It seems that many civilizations throughout time have celebrated some sort of fertility custom... The Romans had Lupercalia and raised a glass to Faunus their god of fertility. Somehow Romulus and Remus get involved too, but I digress... this was eclipsed by a Saints commemoration. The story goes that this martyr healed his jailers daughter before his sentenced death. An expression of compassion, empathy and kindness in the face of evil. So in this story love and dedication to doing the right thing initiate feast day on a church calendar...
|Apparently, Faunus had crazy hair... and hooves|
The Christian spin is built upon many years after St. Valentine of Rome was commemorated, read: made a St. on 14 February 496. There seems to be at least one other St Valentines which some Eastern Christian churches recognize - and they ascribe 23 July as the big day. Some say the St was martyred around 270 AD... sketchy huh? But I digress. So how did we get to the hearts and candy?

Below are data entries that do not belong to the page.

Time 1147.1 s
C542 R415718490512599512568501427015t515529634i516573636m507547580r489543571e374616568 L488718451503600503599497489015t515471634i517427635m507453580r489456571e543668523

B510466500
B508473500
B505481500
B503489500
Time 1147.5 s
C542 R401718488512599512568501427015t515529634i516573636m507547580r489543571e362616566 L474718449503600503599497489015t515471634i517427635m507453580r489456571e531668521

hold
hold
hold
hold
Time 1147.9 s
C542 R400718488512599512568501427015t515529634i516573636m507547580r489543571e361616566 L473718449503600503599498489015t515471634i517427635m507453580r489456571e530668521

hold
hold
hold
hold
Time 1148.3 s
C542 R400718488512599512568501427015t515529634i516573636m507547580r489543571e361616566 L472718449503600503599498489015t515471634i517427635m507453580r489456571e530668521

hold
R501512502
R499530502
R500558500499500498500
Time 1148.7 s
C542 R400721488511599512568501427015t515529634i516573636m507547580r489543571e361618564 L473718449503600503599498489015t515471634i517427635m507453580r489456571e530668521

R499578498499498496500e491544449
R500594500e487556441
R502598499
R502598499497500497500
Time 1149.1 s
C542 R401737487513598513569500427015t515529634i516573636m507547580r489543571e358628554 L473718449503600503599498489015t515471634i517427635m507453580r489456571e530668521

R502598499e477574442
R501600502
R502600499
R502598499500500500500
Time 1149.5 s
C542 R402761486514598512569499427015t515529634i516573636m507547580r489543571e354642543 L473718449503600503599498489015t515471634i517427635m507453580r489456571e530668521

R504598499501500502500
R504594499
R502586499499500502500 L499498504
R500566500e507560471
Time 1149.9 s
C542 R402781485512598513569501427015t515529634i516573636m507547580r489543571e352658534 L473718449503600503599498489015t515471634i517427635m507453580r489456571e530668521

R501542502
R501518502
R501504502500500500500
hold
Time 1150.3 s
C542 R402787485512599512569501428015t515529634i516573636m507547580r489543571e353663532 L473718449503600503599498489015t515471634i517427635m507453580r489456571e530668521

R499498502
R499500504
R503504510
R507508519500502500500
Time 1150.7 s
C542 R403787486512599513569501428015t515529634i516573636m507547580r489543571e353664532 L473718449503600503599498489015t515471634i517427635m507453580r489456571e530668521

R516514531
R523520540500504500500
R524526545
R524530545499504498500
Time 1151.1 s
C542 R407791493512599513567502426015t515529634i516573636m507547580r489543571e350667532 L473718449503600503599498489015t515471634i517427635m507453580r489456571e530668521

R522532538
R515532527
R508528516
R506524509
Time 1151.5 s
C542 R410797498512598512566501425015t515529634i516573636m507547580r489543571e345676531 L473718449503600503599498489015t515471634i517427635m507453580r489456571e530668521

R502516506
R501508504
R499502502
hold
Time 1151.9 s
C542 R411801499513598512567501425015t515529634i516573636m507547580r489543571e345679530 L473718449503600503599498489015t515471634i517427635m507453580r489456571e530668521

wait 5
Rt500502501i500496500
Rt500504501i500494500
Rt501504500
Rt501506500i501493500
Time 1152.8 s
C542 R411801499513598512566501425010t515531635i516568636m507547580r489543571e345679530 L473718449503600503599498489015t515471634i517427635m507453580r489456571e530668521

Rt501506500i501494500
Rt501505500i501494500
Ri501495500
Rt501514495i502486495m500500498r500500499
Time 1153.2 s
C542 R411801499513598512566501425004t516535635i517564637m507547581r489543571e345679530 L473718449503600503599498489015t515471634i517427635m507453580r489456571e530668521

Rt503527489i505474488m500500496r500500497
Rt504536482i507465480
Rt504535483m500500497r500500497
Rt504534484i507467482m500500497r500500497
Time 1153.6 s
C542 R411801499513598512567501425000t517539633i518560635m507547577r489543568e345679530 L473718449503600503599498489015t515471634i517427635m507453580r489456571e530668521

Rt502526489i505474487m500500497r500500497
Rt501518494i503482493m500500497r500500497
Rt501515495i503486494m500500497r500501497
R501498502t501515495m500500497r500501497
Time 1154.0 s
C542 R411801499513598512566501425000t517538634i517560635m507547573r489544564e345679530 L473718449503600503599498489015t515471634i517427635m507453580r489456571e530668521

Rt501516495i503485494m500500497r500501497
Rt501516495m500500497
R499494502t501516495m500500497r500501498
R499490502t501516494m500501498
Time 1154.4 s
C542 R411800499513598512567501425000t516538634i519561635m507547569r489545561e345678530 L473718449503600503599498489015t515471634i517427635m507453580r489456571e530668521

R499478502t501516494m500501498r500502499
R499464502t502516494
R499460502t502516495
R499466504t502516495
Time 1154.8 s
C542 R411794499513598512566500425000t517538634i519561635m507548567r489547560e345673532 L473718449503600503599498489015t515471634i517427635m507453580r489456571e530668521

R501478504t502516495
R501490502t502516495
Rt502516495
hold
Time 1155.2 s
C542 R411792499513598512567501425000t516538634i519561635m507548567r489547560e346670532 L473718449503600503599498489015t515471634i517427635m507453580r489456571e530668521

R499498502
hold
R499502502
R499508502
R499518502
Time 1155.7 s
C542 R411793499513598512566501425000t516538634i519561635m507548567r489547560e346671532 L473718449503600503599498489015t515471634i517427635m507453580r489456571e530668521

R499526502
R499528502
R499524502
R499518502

Chaucer did it. Around 1367, Geoffrey Chaucer a poet of great import along with others of his time decided to formalize expressions of love such as gifts of flowers or sweet treats as a "humanist" reaction to the puritanical views of the Catholic Church at that time.
The date is special for a few other reasons: Capt James Cook expired on this day, as did General Tecumseh Sherman. On a brighter note, Oregon and Arizona became states on this date.
I say it's a pretty darned good day and I hope you are fortunate enough to share it with someone special to you!